Quentin Sirjacq: Piano Memories
Schole

Quentin Sirjacq's latest release is about as direct as a recording could conceivably be: after all, any album called Piano Memories and featuring tracks titled “Memory 1,” “Memory 2,” and so forth isn't being coy about its intentions. But the French composer-pianist's follow-up to his debut album La Chombre Claire and recent soundtrack Bright Days Ahead is no less charming for being so forthright, and, as it turns out, one of its creator's main points of emphasis has to do with transparency. Recorded during a 2012 visit to Japan, the album presents Sirjacq supplementing his piano playing with celesta and electronics, and the Paris-based jazz drummer Steve Arguelles also contributes electronics to three of the album's nine tracks.

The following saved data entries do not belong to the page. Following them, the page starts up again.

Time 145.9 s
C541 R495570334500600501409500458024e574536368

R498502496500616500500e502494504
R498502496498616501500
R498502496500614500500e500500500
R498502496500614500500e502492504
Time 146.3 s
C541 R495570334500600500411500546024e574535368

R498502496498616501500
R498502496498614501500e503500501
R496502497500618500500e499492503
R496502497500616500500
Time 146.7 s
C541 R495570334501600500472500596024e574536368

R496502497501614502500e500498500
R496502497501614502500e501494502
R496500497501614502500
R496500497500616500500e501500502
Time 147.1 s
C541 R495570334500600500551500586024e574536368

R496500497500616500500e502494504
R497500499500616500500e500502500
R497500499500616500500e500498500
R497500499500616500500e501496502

Sirjacq's pieces are intimate expressions that are both powerfully emotional and elegant in formal design. His delicate touch is on full display in every one of the recording's settings, and the music is often nostalgic in mood and heartfelt in tone—even if, in text by the composer accompanying the release, Sirjacq states that his “music is neither nostalgic nor romantic but ‘reminiscent.'” His formal training—between 1999 and 2004 he earned an M.A. at the Royal Conservatory in The Hague and later studied composition at Mills College in California—comes through in the refined classical style of “Memory 3,” “Memory 5,” and “Memory 6,” the latter two of which are particularly suggestive of the influence of Debussy and Ravel on his playing. “Memory 6” also shows how deftly Sirjacq is capable of alternating between technically dazzling passages and those so sparse and minimal they verge on prayer-like. In addition, the hushed seventh setting is undoubtedly one of the loveliest piano pieces I've heard in some time.

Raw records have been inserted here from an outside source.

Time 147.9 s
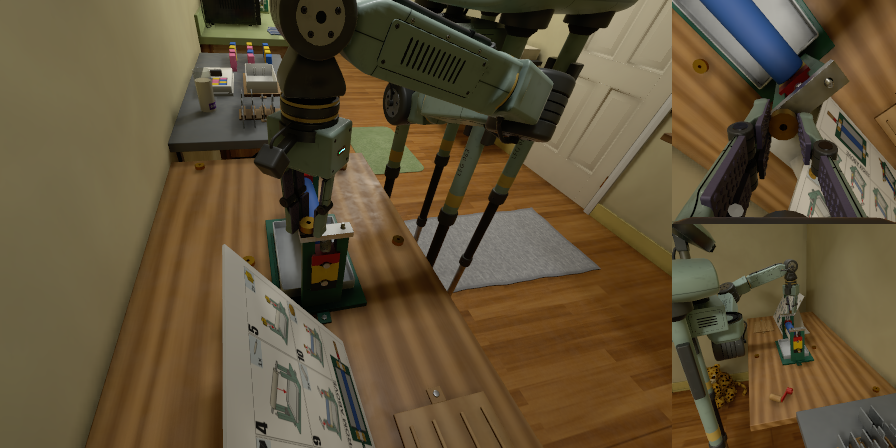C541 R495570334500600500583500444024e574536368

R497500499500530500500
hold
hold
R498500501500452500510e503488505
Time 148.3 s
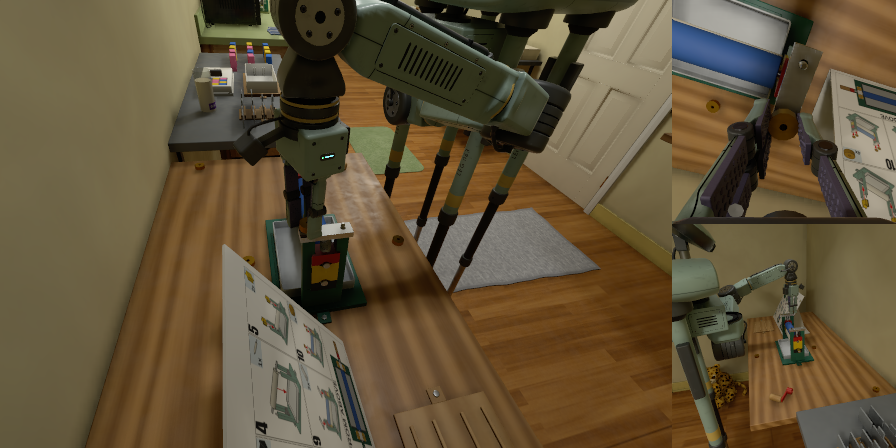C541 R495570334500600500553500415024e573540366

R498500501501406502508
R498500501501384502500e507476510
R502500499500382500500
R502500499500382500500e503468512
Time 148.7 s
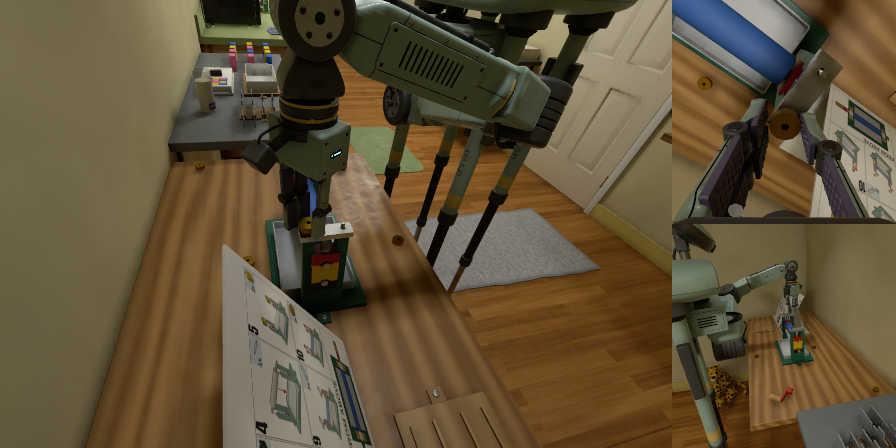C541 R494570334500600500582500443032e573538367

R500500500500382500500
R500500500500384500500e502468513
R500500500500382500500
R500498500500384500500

The inclusion of celesta on three pieces makes Sirjacq's music sound even prettier than when it's presented in piano form only; on “Memory 1” and “Memory 2,” for instance, the celesta's crystalline sound gives the material a bell-like brightness that enhances the music's already considerable appeal and lends it an innocent quality that derives from the instrument's associations with childhood. The inclusion of electronics and celesta also adds variety to the album by providing contrast between the pieces on which they appear and the ones solely devoted to piano, and the subtle manner by which Sirjacq integrates electronics into the material is in itself an indication of his consistently tasteful approach to music-making.